Foto: www.valenciacf.com
Hemos asistido esta semana a un fenómeno extraordinario. El favor arbitral de algo tan lejano como el partido de la semana pasada nos ha permitido un trasvase de altas y bajas por parte de los repartidores de sentiment y reprimendas por encima del hombro de la flora y fauna de Valenciastán. Próceres, lo más fino que he leído en estos días. Monóculo en ojo, supongo, mientras declaman aquello de 'Espejito, espejito...'. Esta semana me ha recordado casi a una experiencia religiosa, que cantaba el hijo de Julio, que no Hulio. He visualizado a los parroquianos de las redes sociales en sus casas, con su batín a la altura de la cintura y descalzos, flagelando su propia espalda por ganar un partido sin, según la corriente populista, apenas merecerlo.
Porque sí, querido lector. En esta ley no escrita, en el momento que una equivocada decisión arbitral de gran calado sucede, se abre un partido paralelo. Y no cuenta ni el antes ni, evidentemente, el hipotético después. El empujón de Gabriel a Gayá abre una dimensión que convierte el 1-2 en un resultado inamovible, donde no pueden suceder cosas como faltas discutidas, expulsiones o, llámenme loco, más goles.
Y siento decirlo, pero así es como actúan los que ustedes ya saben.

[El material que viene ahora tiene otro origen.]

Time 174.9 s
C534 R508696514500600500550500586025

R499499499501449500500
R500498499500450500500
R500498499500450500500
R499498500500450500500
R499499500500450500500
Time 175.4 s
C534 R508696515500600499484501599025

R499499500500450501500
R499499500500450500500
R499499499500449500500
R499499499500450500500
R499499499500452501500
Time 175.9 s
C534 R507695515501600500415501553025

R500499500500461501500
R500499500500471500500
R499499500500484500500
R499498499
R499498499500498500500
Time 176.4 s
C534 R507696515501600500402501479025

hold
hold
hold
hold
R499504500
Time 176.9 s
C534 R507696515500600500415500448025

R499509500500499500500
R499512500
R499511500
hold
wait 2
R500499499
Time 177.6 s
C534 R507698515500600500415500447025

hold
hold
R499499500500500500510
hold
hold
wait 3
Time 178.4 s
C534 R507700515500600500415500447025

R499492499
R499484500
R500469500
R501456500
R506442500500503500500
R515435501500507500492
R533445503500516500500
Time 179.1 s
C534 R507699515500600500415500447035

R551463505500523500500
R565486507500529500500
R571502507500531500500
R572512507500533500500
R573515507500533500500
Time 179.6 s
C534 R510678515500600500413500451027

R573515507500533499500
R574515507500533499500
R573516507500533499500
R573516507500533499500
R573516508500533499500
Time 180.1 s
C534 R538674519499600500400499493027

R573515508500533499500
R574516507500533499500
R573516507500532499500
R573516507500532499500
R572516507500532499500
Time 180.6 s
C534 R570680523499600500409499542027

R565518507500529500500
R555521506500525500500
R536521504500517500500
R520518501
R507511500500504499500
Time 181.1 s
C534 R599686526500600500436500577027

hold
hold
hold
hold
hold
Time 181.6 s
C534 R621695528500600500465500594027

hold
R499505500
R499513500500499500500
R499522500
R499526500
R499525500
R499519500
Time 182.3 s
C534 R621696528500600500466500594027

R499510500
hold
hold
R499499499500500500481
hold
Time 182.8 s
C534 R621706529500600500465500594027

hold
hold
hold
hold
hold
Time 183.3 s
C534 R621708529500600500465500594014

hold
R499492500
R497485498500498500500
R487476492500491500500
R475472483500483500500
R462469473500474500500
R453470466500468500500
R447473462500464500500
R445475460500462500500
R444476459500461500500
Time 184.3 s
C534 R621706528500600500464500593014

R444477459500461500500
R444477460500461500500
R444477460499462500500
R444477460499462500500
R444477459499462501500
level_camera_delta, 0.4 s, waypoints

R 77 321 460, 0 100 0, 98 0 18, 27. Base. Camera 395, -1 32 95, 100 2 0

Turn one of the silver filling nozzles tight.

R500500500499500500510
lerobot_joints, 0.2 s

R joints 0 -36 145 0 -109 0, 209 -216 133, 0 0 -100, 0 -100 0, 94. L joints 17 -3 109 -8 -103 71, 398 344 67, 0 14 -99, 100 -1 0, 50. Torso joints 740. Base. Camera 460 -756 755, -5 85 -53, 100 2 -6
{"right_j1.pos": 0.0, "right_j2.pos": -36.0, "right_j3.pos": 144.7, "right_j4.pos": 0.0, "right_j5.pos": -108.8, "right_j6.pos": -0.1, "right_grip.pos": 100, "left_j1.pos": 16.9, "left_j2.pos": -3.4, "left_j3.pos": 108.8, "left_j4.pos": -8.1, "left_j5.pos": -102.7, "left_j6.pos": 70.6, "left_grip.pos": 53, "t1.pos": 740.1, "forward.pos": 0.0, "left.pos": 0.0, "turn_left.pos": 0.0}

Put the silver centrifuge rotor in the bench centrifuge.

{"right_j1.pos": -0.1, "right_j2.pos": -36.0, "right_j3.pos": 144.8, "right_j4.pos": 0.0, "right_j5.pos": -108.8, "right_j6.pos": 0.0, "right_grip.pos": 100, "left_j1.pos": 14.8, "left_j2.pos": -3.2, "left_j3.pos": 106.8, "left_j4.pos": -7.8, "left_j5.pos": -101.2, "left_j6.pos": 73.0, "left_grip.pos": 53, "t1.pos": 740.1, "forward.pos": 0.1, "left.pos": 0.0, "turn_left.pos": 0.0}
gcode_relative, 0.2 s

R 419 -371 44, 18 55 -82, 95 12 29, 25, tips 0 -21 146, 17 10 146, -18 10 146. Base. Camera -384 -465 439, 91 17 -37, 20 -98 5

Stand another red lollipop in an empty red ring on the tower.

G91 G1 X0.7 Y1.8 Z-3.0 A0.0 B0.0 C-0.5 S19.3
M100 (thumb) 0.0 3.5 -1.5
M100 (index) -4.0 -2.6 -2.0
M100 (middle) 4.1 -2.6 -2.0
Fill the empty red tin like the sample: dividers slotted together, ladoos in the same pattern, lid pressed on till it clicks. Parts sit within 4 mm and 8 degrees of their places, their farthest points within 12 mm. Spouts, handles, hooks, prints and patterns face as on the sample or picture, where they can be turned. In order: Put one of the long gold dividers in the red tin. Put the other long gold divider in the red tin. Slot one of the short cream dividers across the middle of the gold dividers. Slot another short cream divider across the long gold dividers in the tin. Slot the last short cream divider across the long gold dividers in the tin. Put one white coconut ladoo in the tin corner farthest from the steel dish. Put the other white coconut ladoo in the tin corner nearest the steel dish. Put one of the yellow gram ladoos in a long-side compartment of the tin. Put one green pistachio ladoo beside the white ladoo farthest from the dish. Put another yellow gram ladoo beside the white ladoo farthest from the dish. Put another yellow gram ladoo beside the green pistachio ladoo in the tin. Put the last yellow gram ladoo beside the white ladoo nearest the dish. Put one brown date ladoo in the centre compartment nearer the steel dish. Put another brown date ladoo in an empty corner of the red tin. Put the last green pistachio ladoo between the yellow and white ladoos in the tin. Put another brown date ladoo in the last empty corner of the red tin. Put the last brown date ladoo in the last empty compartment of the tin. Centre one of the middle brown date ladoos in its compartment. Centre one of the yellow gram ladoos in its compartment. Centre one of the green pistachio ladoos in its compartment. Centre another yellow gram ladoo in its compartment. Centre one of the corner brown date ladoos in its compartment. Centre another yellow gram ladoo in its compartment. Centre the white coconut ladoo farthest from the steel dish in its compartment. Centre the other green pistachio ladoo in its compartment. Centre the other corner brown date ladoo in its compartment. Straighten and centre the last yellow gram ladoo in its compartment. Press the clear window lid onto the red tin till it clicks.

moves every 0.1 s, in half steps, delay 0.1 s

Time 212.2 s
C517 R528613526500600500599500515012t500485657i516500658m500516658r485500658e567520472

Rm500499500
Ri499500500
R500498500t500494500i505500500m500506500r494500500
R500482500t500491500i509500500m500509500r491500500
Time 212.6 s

Esos argumentos que si el Levante no había llegado con peligro al área de Neto son los mismos que crean y manipulan los ronceros, pedreroles, juanmas y manolos varios. Servidor, en Café Mestalla argumentaba esto mismo. Los méritos no eran muy grandes en ese momento. Y con posterioridad, tampoco. Pero son sus armas. Apostar al recogimiento defensivo y a la efectividad máxima si hay oportunidad. Como cuando el Valencia compite contra equipos más grandes que él. Es lo lógico. Lo ilógico es ser Paco Jémez. Pero tranquilos, que no cunda el pánico que, como casi siempre, el embajador en el exilio, Don Mario Alberto Kempes, nos puso a todos en nuestro sitio, llamando a las cosas por su nombre. No pasa absolutamente nada por reconocer el error arbitral. No pasa nada por darle una palmadita a la espalda a ese levantinista de bien al que usted conoce y aprecia, haberlos haylos como mi amigo David Ribes, y sentirlo. Tienen coartada. Los árbitros de este país son malos. Mucho. Lo son tanto que esa normativa en la que se indica que, ante la duda no se ha de pitar, esa duda baja de nivel si el perjudicado es uno de los dos grandes. ¿Por qué? Fácil, están amparados por la patronal, por su presidente con sueldo y cláusula de futbolista y por las medidas disciplinarias que pueden sufrir, sin contar el escarnio mediático de los voceros y voceras de bufanda y corbata. Y ese rasero va bajando según enfrentamientos. Lo del pez grandote que se come al grande y el grande que se come al chico. Que, dicho sea de paso, la mayoría de Valenciastán se comportó como eso, mamporreros de la voz y descalificadores ante las palabras del mayor diez, y once, de la historia del valencianismo, junto con Fernando Gómez. La ignorancia, que es atrevida y retrata al que no tiene trellat.
Y por si esto fuera poco, nos faltaba la demostración a todo el mundo, entiéndase mundo al ombligo mediático del Floper Team, de las lagunas de Emery como entrenador. Que ya ves tú que derroche de talento, que ya ves tú que cambio más raro, que ya ves tú quejándose del árbitro con los millones que tiene. Todas aquellas cosas que no entendían los que solo pisan nuestra tierra para comer paella de gañote o hacer el gamberro por Cullera, Gandia o Benidorm. Por Sevilla andan algunos igual que nosotros, llenos de razón, a pesar que ellos tuvieron más suerte al bailar y beber tres Europa League.
No crean que no ha sido divertida la cosa para no tener partido. A veces, casi cunde más que cuando rueda el balón. Que por cierto, a ver si rueda ya en tierra santa y nos quitamos este polvo de tontería que se nos ha quedado. O igual es caspa.